I guess the difference between the index creation here and the idex used when backfilling the permissions here might be the problem.
The index creation is happening with spec.template.metadata.annotations.openfeature.dev/openfeature.dev/allowkubernetessync
but instead the permission backilling function is searching for metadata.annotations.openfeature.dev/openfeature.dev/allowkubernetessync
. I would say these need to be aligned. Honestly not sure which one of them is the correct one, will try to search when this was changed. It might also be me, as I made bigger refactoring of the webhooks recently and this probably slipped through.
Ok, I found to problem and it was me introducing it, before the refactoring, the indexer creation was creating an index to metadata.annotations.openfeature.dev/openfeature.dev/allowkubernetessync
, currently it's creating an index for spec.template.metadata.annotations.openfeature.dev/openfeature.dev/allowkubernetessync
.
It makes sense as this annotation is injected to the pod and not to the deployment. Therefore the indexed field is the annotation in the pod and not the annotation in the pod template, which is part of the deployment.
I already have a fix and will submit a PR soon
Sorry about the problems
According to Adam's manifests, I think the enablement of OF should be ok. Also if the OF would not bet enabled, we wouldn't receive the problems with backfilling permissions -> we won't be able to reach this part of code at all.
Maybe Argo was creating a Pod in a completely different namespace at that time (completely unrelated to this Deployment)? Here it would make sense that the podMutator kicks in, checks if this Pod is annotated, finds out it's not, writes out the message and lets the pod to be bind to a node without any mutation? I think here we need to have more info about what was happening in the system generally... Just thinking out loud what the possibilities might be, do not have any proof for this theory.
@agardnerIT can you maybe provide us with some more insight? Thank you!

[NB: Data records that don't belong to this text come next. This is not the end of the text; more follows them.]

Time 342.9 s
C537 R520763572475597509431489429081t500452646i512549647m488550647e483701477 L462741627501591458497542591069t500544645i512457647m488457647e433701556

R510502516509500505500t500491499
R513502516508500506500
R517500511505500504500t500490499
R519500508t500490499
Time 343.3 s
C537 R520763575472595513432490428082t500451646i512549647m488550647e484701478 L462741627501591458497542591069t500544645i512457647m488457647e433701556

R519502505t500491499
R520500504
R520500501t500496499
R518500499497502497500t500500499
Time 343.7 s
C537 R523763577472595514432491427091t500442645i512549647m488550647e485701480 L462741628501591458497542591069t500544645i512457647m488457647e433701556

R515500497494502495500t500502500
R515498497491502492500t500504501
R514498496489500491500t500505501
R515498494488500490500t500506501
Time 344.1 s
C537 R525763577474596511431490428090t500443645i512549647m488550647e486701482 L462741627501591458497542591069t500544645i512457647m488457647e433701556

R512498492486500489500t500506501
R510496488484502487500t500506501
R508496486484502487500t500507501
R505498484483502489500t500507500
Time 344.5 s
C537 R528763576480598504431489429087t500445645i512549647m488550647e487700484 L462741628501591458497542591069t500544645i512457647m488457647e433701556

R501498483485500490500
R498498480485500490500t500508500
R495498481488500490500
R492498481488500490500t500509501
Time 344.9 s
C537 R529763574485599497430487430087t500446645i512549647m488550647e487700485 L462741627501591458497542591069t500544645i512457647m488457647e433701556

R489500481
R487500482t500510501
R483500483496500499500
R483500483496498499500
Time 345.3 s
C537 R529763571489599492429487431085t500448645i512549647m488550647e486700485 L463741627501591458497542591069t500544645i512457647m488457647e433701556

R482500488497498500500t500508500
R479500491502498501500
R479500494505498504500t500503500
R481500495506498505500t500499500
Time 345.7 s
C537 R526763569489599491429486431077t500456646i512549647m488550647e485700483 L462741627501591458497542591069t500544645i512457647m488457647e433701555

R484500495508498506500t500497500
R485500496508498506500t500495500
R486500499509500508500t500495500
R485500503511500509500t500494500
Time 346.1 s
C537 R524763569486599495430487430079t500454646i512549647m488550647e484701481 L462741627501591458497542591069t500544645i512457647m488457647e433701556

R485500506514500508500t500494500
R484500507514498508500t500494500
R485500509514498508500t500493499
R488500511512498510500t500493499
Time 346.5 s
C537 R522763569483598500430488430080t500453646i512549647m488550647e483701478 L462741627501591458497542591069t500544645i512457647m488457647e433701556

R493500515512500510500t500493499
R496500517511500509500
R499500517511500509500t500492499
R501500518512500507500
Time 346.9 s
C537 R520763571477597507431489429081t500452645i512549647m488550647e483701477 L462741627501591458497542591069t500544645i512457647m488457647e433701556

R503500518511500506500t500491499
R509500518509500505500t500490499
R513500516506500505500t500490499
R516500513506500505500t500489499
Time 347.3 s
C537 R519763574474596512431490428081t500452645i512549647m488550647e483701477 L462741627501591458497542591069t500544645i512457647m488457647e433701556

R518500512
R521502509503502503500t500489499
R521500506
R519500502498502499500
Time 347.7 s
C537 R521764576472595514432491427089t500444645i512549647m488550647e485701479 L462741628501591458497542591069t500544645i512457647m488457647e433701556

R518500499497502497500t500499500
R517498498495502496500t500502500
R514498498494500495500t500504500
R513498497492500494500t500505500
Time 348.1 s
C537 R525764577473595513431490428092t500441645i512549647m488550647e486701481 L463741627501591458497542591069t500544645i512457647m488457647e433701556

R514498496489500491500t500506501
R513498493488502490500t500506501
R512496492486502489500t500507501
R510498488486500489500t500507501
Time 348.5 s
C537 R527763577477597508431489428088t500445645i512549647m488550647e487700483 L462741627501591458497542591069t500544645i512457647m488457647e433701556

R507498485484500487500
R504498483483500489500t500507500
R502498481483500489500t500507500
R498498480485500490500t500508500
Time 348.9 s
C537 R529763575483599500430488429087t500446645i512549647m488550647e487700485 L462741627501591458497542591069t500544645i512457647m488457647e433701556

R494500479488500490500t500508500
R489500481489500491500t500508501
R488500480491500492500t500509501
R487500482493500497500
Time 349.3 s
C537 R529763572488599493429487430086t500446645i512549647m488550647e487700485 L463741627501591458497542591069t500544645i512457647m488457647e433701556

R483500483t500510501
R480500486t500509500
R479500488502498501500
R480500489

Hi I'm also facing the same error
I start playing with the killercoda scenario for the openfeature operator for a POC, but after following the instructions I noticed that the changes made to the CRDs had not effects in the demo app, so I further investigate why and I found that:
Note: I previously did the changes mentioned here to migrate the CRs for versions of the OpenFeature Operator above 0.5.0 because the example files are outdated
I also tried installing everything in my k8s cluster following the instructions provided in your docs
After not seeing the flagd sidecar being injected, I checked the logs of the pod running the operator and again I found the same error
2023-12-23T20:20:26Z ERROR setup podMutator backfill permissions error {"error": "Index with name field:metadata.annotations.openfeature.dev/allowkubernetessync does not exist"}
and also I have in the logs:
2023-12-23T20:20:39Z DEBUG controller-runtime.webhook.webhooks received request {"webhook": "/mutate-v1-pod", "UID": "d18b1152-6286-43df-bc5c-e2659363a1c5", "kind": "/v1, Kind=Pod", "resource": {"group":"","version":"v1","resource":"pods"}}
2023-12-23T20:20:39Z DEBUG controller-runtime.webhook.webhooks wrote response {"webhook": "/mutate-v1-pod", "code": 200, "reason": "OpenFeature is disabled", "UID": "d18b1152-6286-43df-bc5c-e2659363a1c5", "allowed": true}
so the issue is not related to Argo, also is worth to mention that I tried using the versions 0.5.1 and 0.5.0 of the OF operator but all they have the same bug, you can confirm this by installing those versions in the killercoda scenario I mentioned above
@edxz7 @agardnerIT I've released 0.5.3, which should (at the very least partially) resolve this issue. Please confirm when you have time.
Hello @toddbaert
I did a quick test in the killercoda scenario for the openfeature operator with the version you just released (0.5.3) and the error message: ERROR setup podMutator backfill permissions error
has gone but openfeature is still disabled, I got the same logs as before:
2023-12-30T06:32:09Z DEBUG controller-runtime.webhook.webhooks wrote response {"webhook": "/mutate-v1-pod", "code": 200, "reason": "OpenFeature is disabled", "UID": "fe49eaf0-2906-4f44-aac1-e2bb1203c873", "allowed": true}
and still the OFO doesn't inject the sidecar I don't know if this is the expected behavior (having openfeature disabled by default) and if it's the case, How can I enable it manually?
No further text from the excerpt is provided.